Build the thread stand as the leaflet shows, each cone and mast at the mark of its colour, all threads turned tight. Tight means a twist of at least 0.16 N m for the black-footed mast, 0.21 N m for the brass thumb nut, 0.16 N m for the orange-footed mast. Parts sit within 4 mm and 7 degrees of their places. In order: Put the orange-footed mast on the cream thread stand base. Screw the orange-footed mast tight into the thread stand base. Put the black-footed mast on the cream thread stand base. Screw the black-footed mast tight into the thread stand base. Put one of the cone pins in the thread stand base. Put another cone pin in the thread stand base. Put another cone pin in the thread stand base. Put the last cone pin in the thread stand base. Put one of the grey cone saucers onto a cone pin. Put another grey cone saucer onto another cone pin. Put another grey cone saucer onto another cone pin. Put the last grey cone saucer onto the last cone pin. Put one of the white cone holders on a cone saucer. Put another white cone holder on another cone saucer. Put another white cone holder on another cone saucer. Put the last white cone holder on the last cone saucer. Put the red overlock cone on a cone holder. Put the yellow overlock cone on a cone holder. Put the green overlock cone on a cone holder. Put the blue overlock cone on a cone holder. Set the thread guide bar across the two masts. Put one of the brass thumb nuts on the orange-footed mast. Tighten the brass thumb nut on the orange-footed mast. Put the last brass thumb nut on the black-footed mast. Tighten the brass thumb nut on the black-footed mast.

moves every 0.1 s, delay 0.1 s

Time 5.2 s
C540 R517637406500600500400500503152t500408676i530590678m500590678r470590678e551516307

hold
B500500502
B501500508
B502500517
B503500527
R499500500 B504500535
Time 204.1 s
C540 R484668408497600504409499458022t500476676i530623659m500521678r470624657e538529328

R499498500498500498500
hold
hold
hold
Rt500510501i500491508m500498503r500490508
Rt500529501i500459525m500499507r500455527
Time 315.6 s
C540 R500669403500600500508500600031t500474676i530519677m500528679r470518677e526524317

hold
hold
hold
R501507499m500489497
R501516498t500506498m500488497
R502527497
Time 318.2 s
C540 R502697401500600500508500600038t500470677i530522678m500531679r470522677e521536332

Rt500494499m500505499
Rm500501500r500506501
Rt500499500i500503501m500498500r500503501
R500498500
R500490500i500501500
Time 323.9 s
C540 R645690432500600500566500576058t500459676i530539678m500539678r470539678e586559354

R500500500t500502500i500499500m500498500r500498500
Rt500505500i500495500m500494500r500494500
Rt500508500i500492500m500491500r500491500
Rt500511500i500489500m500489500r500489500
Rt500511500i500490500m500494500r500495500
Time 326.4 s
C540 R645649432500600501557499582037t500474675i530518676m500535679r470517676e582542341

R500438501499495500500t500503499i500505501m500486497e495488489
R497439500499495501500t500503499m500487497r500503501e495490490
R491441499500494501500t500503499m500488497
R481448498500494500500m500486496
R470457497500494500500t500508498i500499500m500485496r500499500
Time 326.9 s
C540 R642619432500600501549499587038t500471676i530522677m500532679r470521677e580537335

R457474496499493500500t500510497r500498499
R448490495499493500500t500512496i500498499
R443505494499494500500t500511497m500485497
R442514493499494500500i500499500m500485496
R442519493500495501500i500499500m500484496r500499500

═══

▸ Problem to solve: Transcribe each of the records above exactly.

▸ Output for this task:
Build the thread stand as the leaflet shows, each cone and mast at the mark of its colour, all threads turned tight. Tight means a twist of at least 0.16 N m for the black-footed mast, 0.21 N m for the brass thumb nut, 0.16 N m for the orange-footed mast. Parts sit within 4 mm and 7 degrees of their places. In order: Put the orange-footed mast on the cream thread stand base. Screw the orange-footed mast tight into the thread stand base. Put the black-footed mast on the cream thread stand base. Screw the black-footed mast tight into the thread stand base. Put one of the cone pins in the thread stand base. Put another cone pin in the thread stand base. Put another cone pin in the thread stand base. Put the last cone pin in the thread stand base. Put one of the grey cone saucers onto a cone pin. Put another grey cone saucer onto another cone pin. Put another grey cone saucer onto another cone pin. Put the last grey cone saucer onto the last cone pin. Put one of the white cone holders on a cone saucer. Put another white cone holder on another cone saucer. Put another white cone holder on another cone saucer. Put the last white cone holder on the last cone saucer. Put the red overlock cone on a cone holder. Put the yellow overlock cone on a cone holder. Put the green overlock cone on a cone holder. Put the blue overlock cone on a cone holder. Set the thread guide bar across the two masts. Put one of the brass thumb nuts on the orange-footed mast. Tighten the brass thumb nut on the orange-footed mast. Put the last brass thumb nut on the black-footed mast. Tighten the brass thumb nut on the black-footed mast.

moves every 0.1 s, delay 0.1 s

Time 5.2 s
C540 R517637406500600500400500503152t500408676i530590678m500590678r470590678e551516307

hold
B500500502
B501500508
B502500517
B503500527
R499500500 B504500535
Time 204.1 s
C540 R484668408497600504409499458022t500476676i530623659m500521678r470624657e538529328

R499498500498500498500
hold
hold
hold
Rt500510501i500491508m500498503r500490508
Rt500529501i500459525m500499507r500455527
Time 315.6 s
C540 R500669403500600500508500600031t500474676i530519677m500528679r470518677e526524317

hold
hold
hold
R501507499m500489497
R501516498t500506498m500488497
R502527497
Time 318.2 s
C540 R502697401500600500508500600038t500470677i530522678m500531679r470522677e521536332

Rt500494499m500505499
Rm500501500r500506501
Rt500499500i500503501m500498500r500503501
R500498500
R500490500i500501500
Time 323.9 s
C540 R645690432500600500566500576058t500459676i530539678m500539678r470539678e586559354

R500500500t500502500i500499500m500498500r500498500
Rt500505500i500495500m500494500r500494500
Rt500508500i500492500m500491500r500491500
Rt500511500i500489500m500489500r500489500
Rt500511500i500490500m500494500r500495500
Time 326.4 s
C540 R645649432500600501557499582037t500474675i530518676m500535679r470517676e582542341

R500438501499495500500t500503499i500505501m500486497e495488489
R497439500499495501500t500503499m500487497r500503501e495490490
R491441499500494501500t500503499m500488497
R481448498500494500500m500486496
R470457497500494500500t500508498i500499500m500485496r500499500
Time 326.9 s
C540 R642619432500600501549499587038t500471676i530522677m500532679r470521677e580537335

R457474496499493500500t500510497r500498499
R448490495499493500500t500512496i500498499
R443505494499494500500t500511497m500485497
R442514493499494500500i500499500m500485496
R442519493500495501500i500499500m500484496r500499500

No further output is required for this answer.